4. Pour justifier de l’urgence à suspendre la décision refusant son inscription sur la liste des demandeurs d’emploi, le requérant soutient que cette décision le place dans une situation de précarité et est de nature à compromettre ses efforts d’insertion professionnelle car il ne peut bénéficier ni de l’allocation de retour à l’emploi, ni de l’accompagnement à la recherche d’emploi, ni d’aucune protection sociale attachée au statut de demandeur d’emploi. Toutefois, il ressort des éléments produit par France Travail et notamment d’une capture d’écran de déclaration préalable à l’embauche qu’une DPAE émise par Acoss a été faite le 26 juillet 2025 pour un CDI. Le requérant a ainsi repris une activité salariée. Il n’existe donc pas de privation actuelle et grave de revenus. En outre, la décision litigieuse n’a pas pour effet d’empêcher le requérant de rechercher un emploi. Ainsi les pièces produites au dossier par M. B… ne suffisent pas à établir que la décision litigieuse emporterait une atteinte suffisamment grave et immédiate à sa situation. Dans ces conditions, le requérant ne justifie pas d’une situation d’urgence, au sens des dispositions de l’article L. 521-1 du code de justice administrative, justifiant que, sans attendre le jugement de la requête au fond, l’exécution de la décision qu’il conteste soit suspendue. Par suite, la condition d’urgence prévue par ces dernières dispositions ne peut être regardée comme étant remplie.
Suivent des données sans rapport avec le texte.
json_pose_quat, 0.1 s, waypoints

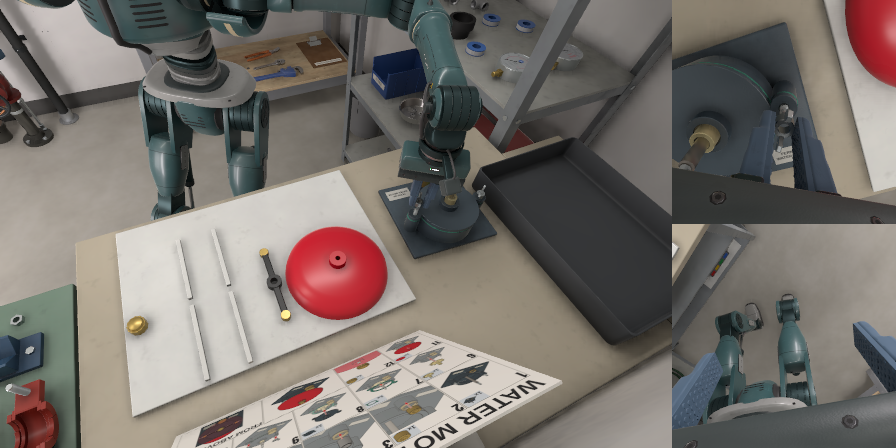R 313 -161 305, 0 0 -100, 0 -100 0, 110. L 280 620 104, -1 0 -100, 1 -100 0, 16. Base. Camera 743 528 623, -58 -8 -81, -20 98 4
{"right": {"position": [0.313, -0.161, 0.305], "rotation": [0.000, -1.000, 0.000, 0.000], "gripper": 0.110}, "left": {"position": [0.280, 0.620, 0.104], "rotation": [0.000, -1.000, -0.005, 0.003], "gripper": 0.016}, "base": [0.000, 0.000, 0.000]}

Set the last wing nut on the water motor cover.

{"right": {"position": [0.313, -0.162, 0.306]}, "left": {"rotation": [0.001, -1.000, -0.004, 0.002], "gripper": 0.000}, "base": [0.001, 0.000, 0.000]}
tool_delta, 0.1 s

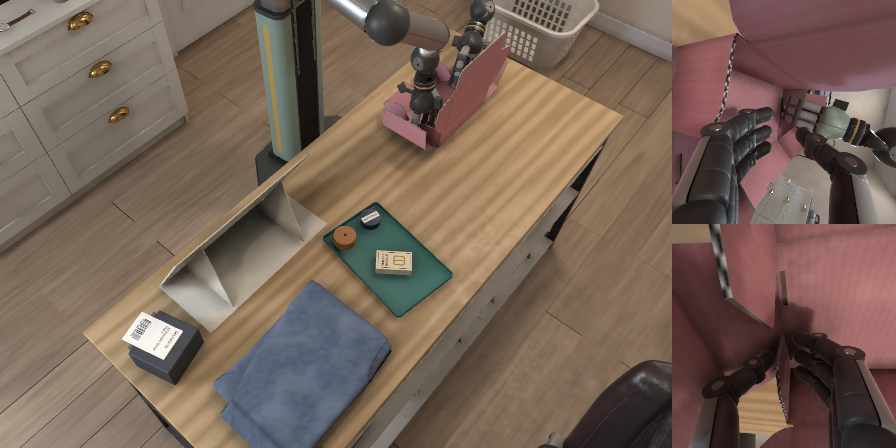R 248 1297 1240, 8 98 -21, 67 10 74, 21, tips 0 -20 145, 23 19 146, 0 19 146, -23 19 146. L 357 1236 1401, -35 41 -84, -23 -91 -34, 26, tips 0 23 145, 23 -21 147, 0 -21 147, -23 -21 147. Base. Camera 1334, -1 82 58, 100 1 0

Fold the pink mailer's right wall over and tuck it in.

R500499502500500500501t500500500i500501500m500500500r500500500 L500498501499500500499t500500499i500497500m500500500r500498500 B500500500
5. Il résulte de ce qui précède, sans qu’il y ait lieu d’examiner le sérieux des moyens, que les conclusions à fin de suspension, ainsi que par voie de conséquence celles à fin d’injonction et celles présentées sur le fondement de l’article L. 761-1 du code de justice administrative doivent être rejetées.
O R D O N N E :
Article 1er : La requête de M. B… est rejetée.
Article 2 : La présente ordonnance sera notifiée à M. A… B… et au ministre du travail et des solidarités.
Copie en sera adressée au directeur de France Travail Nouvelle Aquitaine
Fait à Pau, le 17 novembre 2025.
La juge des référés,
F. Madelaigue
La greffière,
M. Caloone,
La République mande et ordonne au ministre du travail et des solidarités, en ce qui le concerne ou à tous commissaires de justice à ce requis en ce qui concerne les voies de droit commun, contre les parties privées, de pourvoir à l’exécution de la présente décision.